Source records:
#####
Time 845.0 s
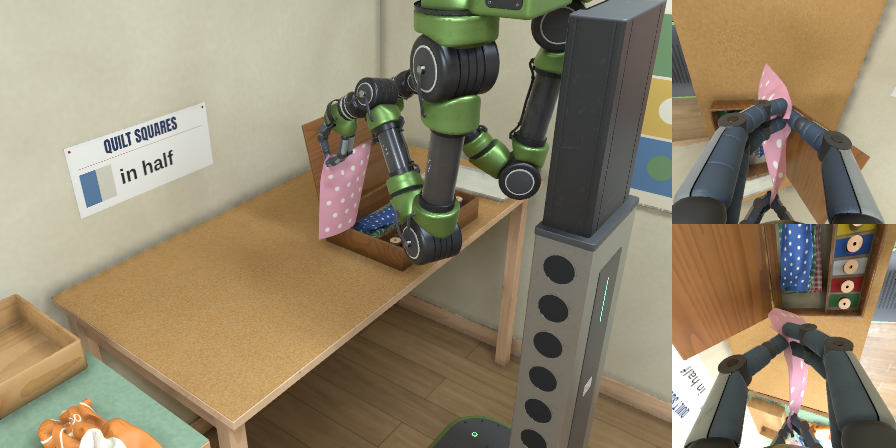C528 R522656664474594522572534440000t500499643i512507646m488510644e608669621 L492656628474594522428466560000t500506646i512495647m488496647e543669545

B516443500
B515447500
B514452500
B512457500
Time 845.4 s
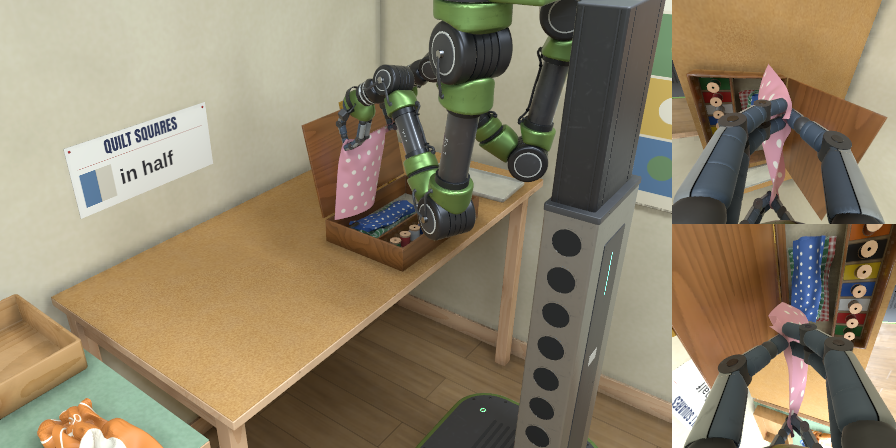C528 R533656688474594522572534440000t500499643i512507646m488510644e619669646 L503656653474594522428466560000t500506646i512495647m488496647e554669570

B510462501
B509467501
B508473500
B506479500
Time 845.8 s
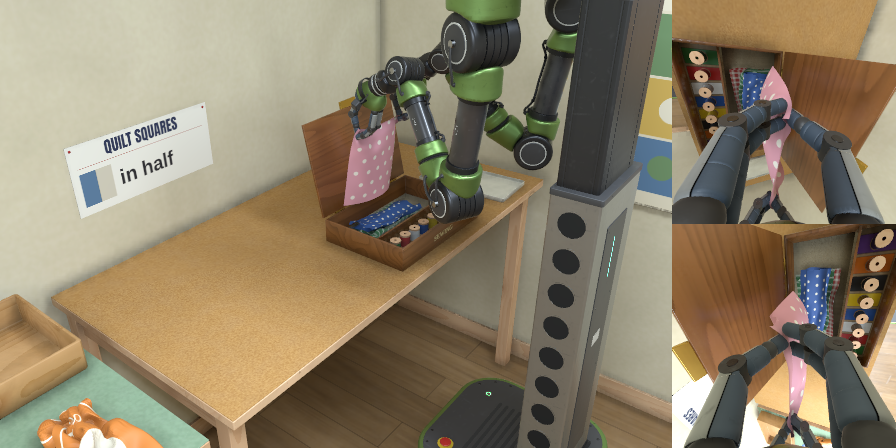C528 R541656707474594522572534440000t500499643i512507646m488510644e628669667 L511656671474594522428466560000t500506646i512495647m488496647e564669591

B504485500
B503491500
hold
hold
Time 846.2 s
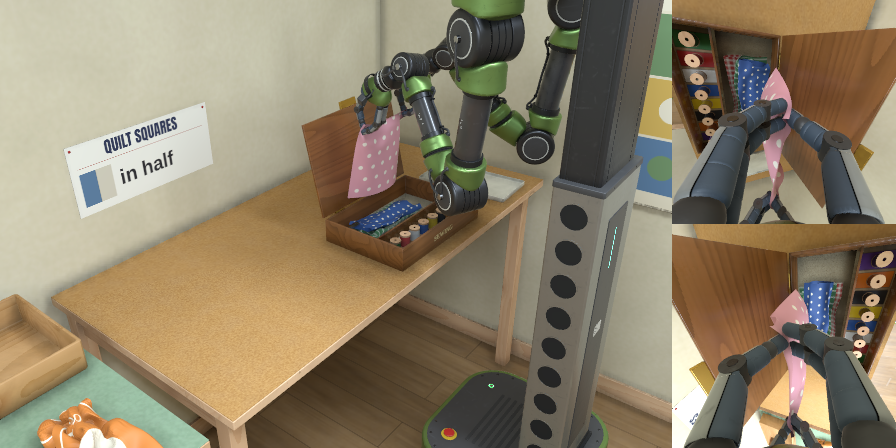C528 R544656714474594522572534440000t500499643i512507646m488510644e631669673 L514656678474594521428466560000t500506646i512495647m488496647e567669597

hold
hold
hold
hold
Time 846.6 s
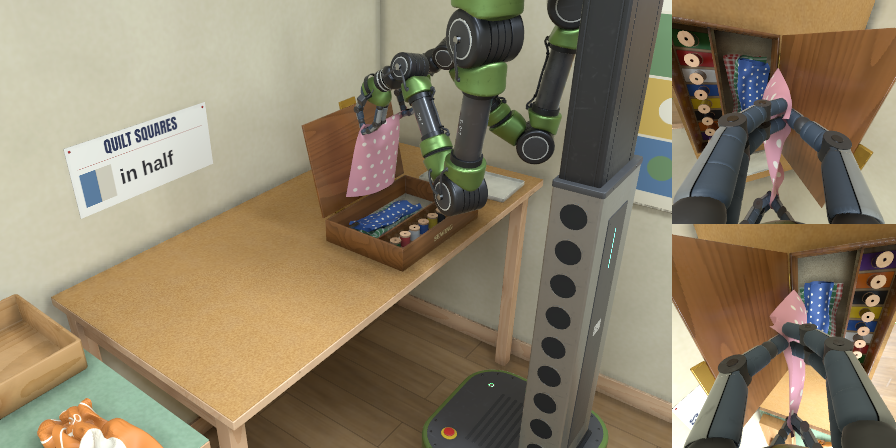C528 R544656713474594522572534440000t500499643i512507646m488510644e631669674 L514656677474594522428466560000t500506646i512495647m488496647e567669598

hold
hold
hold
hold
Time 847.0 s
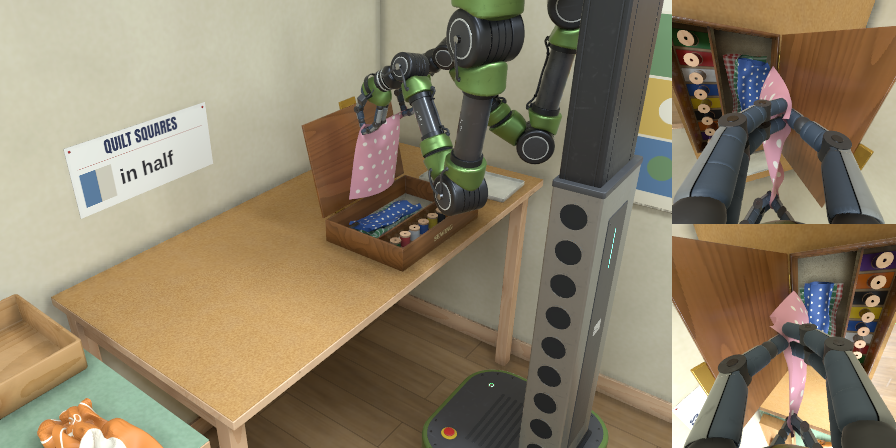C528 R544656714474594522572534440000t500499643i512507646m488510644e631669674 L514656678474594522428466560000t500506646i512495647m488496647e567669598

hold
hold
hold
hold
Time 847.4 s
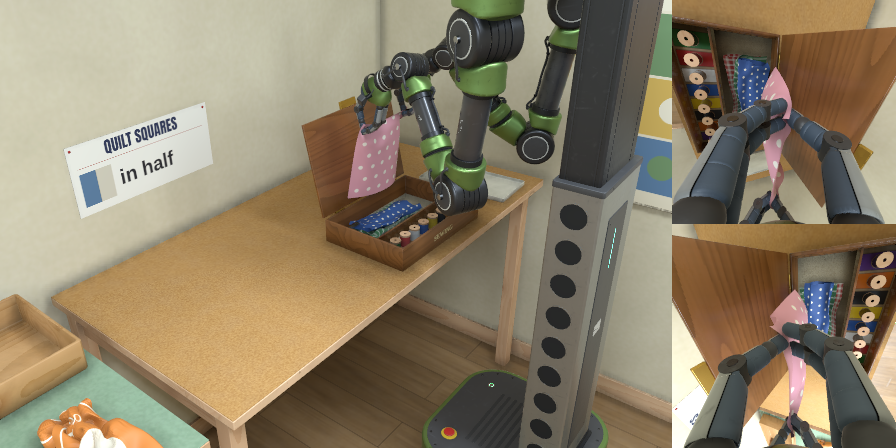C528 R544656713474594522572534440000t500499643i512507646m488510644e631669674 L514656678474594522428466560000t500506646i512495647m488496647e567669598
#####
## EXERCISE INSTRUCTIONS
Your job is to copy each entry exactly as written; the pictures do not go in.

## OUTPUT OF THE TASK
Time 845.0 s
C528 R522656664474594522572534440000t500499643i512507646m488510644e608669621 L492656628474594522428466560000t500506646i512495647m488496647e543669545

B516443500
B515447500
B514452500
B512457500
Time 845.4 s
C528 R533656688474594522572534440000t500499643i512507646m488510644e619669646 L503656653474594522428466560000t500506646i512495647m488496647e554669570

B510462501
B509467501
B508473500
B506479500
Time 845.8 s
C528 R541656707474594522572534440000t500499643i512507646m488510644e628669667 L511656671474594522428466560000t500506646i512495647m488496647e564669591

B504485500
B503491500
hold
hold
Time 846.2 s
C528 R544656714474594522572534440000t500499643i512507646m488510644e631669673 L514656678474594521428466560000t500506646i512495647m488496647e567669597

hold
hold
hold
hold
Time 846.6 s
C528 R544656713474594522572534440000t500499643i512507646m488510644e631669674 L514656677474594522428466560000t500506646i512495647m488496647e567669598

hold
hold
hold
hold
Time 847.0 s
C528 R544656714474594522572534440000t500499643i512507646m488510644e631669674 L514656678474594522428466560000t500506646i512495647m488496647e567669598

hold
hold
hold
hold
Time 847.4 s
C528 R544656713474594522572534440000t500499643i512507646m488510644e631669674 L514656678474594522428466560000t500506646i512495647m488496647e567669598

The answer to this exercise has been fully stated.